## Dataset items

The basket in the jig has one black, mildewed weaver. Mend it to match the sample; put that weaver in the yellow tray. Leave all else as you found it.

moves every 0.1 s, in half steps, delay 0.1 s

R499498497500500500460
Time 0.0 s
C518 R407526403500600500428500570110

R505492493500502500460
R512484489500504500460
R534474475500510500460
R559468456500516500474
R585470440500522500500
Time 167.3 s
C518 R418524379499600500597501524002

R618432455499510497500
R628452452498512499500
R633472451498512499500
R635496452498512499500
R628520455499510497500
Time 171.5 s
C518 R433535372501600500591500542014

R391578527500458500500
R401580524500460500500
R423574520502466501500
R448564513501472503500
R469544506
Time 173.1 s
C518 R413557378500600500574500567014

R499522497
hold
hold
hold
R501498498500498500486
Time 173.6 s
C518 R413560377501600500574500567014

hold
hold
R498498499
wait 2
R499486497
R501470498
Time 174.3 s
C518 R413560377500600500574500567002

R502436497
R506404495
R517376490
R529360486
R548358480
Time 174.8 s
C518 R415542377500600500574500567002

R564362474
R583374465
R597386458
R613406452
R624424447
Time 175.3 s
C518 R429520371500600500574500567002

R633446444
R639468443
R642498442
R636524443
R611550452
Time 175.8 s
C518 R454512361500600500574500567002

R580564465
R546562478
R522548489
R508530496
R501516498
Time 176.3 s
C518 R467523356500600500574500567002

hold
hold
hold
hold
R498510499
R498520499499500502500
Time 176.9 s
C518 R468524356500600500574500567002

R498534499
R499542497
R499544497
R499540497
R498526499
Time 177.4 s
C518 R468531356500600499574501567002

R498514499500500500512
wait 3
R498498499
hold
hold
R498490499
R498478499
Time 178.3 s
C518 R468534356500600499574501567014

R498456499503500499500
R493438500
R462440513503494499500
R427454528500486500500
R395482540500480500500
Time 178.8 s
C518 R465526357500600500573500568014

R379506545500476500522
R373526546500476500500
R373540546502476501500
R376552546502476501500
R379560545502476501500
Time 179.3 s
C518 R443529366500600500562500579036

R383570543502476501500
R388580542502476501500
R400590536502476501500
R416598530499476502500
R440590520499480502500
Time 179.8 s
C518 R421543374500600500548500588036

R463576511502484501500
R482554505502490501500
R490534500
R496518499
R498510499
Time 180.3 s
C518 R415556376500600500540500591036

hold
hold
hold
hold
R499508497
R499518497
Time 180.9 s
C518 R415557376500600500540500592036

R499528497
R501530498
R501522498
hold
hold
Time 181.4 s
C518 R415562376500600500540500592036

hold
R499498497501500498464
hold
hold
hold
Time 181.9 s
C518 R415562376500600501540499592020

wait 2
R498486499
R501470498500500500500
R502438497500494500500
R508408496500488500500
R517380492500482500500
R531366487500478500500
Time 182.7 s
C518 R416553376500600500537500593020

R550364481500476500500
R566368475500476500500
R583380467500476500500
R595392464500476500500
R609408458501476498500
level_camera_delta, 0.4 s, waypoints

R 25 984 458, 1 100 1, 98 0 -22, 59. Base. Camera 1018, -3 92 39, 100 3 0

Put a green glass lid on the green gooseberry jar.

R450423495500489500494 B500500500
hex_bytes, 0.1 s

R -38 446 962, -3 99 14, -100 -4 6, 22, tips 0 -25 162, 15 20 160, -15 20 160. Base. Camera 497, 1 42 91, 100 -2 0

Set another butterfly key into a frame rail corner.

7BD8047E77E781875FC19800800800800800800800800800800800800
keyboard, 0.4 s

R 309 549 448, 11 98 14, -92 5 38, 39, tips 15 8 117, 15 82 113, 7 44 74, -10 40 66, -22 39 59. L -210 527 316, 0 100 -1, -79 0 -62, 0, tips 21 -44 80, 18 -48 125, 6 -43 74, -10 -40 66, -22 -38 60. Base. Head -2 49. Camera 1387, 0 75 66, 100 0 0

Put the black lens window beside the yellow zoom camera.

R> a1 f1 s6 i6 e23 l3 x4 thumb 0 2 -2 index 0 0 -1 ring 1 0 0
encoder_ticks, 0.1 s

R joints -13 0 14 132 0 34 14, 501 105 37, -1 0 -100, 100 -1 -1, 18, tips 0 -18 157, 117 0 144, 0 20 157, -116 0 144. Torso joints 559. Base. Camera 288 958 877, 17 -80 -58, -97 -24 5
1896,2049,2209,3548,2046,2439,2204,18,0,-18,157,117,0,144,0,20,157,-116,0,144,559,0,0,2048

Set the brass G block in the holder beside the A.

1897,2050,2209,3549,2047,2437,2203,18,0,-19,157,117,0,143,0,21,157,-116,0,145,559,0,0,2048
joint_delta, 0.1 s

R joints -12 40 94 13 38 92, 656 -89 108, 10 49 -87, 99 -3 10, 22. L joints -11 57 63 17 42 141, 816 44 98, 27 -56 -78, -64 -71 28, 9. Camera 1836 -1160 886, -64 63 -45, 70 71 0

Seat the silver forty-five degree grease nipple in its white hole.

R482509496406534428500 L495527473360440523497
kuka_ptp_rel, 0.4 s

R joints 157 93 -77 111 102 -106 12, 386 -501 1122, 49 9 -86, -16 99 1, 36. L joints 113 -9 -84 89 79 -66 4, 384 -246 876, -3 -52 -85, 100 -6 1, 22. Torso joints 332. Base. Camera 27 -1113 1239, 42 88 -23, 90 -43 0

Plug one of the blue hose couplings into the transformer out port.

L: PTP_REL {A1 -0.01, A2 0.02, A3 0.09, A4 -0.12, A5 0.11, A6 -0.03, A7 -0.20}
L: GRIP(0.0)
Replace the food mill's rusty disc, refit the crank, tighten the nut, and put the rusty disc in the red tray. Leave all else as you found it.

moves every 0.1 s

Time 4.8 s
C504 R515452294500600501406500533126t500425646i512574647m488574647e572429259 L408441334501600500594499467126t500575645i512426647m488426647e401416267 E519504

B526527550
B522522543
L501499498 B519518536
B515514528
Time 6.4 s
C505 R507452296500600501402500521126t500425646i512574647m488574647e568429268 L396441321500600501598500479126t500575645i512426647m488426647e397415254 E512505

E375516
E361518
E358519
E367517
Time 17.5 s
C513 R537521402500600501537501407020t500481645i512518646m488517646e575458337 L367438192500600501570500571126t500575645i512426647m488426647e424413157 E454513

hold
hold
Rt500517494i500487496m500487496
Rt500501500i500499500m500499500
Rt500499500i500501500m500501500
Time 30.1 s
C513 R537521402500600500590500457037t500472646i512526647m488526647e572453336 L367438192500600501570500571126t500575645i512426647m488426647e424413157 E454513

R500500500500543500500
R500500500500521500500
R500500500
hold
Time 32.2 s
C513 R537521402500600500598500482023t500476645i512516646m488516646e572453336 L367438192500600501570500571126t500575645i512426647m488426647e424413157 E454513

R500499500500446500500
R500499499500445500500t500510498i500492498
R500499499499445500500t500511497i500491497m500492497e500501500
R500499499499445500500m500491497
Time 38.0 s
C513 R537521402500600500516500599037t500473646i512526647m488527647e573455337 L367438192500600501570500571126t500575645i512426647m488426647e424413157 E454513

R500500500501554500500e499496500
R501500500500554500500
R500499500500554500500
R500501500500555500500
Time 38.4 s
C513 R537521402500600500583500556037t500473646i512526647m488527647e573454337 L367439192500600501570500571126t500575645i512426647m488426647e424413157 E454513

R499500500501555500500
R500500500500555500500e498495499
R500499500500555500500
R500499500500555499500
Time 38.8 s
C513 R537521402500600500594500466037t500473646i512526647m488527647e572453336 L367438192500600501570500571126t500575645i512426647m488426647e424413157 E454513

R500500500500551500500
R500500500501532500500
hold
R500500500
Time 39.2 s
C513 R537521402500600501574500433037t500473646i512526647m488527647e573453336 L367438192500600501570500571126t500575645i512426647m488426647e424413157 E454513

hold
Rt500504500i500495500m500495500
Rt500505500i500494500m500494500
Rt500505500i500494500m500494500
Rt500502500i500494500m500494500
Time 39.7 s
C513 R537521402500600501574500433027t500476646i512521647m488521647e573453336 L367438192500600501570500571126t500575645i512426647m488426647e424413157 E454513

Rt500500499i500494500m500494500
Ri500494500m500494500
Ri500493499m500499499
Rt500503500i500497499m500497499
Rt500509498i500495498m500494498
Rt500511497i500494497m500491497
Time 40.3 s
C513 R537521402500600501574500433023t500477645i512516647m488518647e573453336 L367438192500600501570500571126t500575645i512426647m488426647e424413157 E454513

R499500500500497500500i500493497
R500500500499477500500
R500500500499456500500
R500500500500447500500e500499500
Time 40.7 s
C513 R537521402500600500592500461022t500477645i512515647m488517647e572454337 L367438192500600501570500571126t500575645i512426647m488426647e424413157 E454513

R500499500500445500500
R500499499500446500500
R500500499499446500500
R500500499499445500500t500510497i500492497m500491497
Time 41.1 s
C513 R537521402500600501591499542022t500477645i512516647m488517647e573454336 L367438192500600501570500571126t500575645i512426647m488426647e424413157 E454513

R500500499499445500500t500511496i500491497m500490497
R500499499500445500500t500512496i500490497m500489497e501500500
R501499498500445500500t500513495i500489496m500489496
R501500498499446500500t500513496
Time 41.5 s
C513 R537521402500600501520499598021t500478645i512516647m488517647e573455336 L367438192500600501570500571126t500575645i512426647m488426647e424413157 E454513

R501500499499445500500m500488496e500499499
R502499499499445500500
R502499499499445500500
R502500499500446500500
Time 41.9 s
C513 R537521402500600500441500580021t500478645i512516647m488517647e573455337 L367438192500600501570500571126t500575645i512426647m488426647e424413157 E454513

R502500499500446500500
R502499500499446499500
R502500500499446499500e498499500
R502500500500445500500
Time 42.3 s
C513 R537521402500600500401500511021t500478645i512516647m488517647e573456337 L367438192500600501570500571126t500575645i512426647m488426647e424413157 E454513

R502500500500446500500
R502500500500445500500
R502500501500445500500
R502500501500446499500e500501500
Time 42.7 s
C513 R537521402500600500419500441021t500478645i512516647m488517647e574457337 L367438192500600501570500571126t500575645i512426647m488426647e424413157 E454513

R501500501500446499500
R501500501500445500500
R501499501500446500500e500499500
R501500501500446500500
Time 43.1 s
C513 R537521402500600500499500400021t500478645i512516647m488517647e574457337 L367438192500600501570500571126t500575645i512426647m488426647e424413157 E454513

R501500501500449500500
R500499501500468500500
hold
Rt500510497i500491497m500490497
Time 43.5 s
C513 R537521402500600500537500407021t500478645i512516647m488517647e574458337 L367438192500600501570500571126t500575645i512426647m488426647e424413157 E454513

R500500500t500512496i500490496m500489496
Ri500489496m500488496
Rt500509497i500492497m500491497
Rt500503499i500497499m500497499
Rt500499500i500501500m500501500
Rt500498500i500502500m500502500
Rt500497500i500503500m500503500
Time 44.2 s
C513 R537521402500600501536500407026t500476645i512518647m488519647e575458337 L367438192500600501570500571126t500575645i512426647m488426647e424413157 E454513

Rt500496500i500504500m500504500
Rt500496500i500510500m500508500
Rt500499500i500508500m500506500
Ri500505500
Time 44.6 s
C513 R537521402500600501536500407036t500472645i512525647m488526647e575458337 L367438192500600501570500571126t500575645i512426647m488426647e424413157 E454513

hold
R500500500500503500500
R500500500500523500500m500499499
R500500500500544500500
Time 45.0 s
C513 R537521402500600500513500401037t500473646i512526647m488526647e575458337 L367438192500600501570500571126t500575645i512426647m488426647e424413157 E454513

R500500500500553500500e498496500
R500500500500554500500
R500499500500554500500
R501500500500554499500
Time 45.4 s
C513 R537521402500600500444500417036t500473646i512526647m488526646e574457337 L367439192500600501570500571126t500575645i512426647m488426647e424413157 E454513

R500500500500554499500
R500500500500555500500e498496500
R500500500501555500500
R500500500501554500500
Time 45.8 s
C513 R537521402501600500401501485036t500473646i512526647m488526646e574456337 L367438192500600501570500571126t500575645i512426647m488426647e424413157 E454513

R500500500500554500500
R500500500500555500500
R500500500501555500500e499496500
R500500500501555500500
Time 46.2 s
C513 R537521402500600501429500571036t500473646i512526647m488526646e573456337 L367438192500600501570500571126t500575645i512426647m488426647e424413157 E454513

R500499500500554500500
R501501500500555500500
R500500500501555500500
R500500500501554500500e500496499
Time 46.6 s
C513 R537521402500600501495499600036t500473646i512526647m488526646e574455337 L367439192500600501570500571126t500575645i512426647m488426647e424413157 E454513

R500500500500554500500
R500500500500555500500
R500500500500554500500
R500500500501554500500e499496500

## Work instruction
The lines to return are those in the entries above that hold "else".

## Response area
The basket in the jig has one black, mildewed weaver. Mend it to match the sample; put that weaver in the yellow tray. Leave all else as you found it.
Replace the food mill's rusty disc, refit the crank, tighten the nut, and put the rusty disc in the red tray. Leave all else as you found it.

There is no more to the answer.